[whatwg] API for encoding/decoding ArrayBuffers into text

Fri Mar 16 09:19:44 PDT 2012

On Thu, Mar 15, 2012 at 5:20 PM, Glenn Maynard <glenn at zewt.org> wrote:

> On Thu, Mar 15, 2012 at 6:51 PM, Jonas Sicking <jonas at sicking.cc> wrote:
>
>> What's the use-case for the "stringLength" function? You can't decode
>> into an existing datastructure anyway, so you're ultimately forced to
>> call "decode" at which point the "stringLength" function hasn't helped
>> you.
>>
>
> stringLength doesn't return the length of the decoded string.  It returns
> the byte offset of the first \0 (or the length of the whole buffer, if
> none), for decoding null-terminated strings.  For multibyte encodings (eg.
> everything except UTF-16 and friends), it's just memchr(), so it's much
> faster than actually decoding the string.
>

And just to be clear, the use case is decoding data formats where string
fields are variable length null terminated.
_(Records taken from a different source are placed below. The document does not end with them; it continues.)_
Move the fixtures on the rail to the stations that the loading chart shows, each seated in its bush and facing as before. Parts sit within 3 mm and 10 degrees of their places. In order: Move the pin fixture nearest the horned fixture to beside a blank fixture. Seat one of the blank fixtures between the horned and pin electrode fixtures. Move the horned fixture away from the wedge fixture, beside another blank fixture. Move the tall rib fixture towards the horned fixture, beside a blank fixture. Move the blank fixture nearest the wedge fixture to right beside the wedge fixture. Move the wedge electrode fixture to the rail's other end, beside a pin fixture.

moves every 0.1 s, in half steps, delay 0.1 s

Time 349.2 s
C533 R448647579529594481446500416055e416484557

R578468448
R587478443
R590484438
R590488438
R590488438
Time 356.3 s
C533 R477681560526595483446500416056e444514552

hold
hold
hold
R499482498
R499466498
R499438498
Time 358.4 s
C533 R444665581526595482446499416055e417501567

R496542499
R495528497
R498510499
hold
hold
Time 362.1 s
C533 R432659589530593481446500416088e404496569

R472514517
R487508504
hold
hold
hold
> Currently the use-case of simply wanting to convert a string to a
>> binary buffer is a bit cumbersome. You first have to call the
>> "encodedLength" function, then allocate a buffer of the right size,
>> then call the "encode" function.
>
>
> I suggested eg.
>
> result = encode("string", "utf-8", null).output;
>
> which would create an ArrayBuffer of the required size.  Presumably the
> null ArrayBufferView argument would be optional, so you could just say
> encode("string", "utf-8").
>

I think we want both encoding and destination to be optional. That leads us
to an API like:

out_dict = stringEncoding.encode("string", opt_dict);

.. where both out_dict and opt_dict are WebIDL Dictionaries:

opt_dict keys: view, encoding
out_dict keys: charactersWritten, byteWritten, output

... where output === view if view is supplied, otherwise a new Uint8Array
(or Uint8ClampedArray??)

If this instead is attached to String, it would look like:

out_dict = my_string.encode(opt_dict);

If it were attached to ArrayBufferView, having a right-size buffer
allocated for the caller gets uglier unless we include a static version.

It doesn't seem possible to implement the 'encode' function without
>> doing multiple scans over the string. The implementation seems
>> required both to check that the data can be decoded using the
>> specified encoding, as well as check that the data will fit in the
>> passed in buffer. Only then can the implementation start decoding the
>> data. This seems problematic.
>>
>
> Only if it guarantees that it doesn't write anything to the output buffer
> unless the entire result will fit.  I don't think we need to do that; just
> guarantee that it'll be truncated on a whole codepoint.
>

Agreed. Input/output dicts mean the API documentation a caller needs to
read to understand the usage is more complex than a function signature
which is why I resisted them, but it does seem like the best approach.
Thanks for pushing, Glenn!

In the create-a-buffer-on-the-fly case there will be some memory juggling
going on, either by initially over allocating or reallocating/moving.

> I also don't think it's a good idea to throw an exception for encoding
>> errors. Better to convert characters to the unicode replacement
>> character. I believe we made a similar change to the WebSockets
>> specification recently.
>>
>
> Was that change made?  I filed
> https://www.w3.org/Bugs/Public/show_bug.cgi?id=16157, but it still seems
> to be undecided.
>

Settling on an options dict means adding a flag to control this behavior
(throws: true ?) doesn't extend the API surface significantly.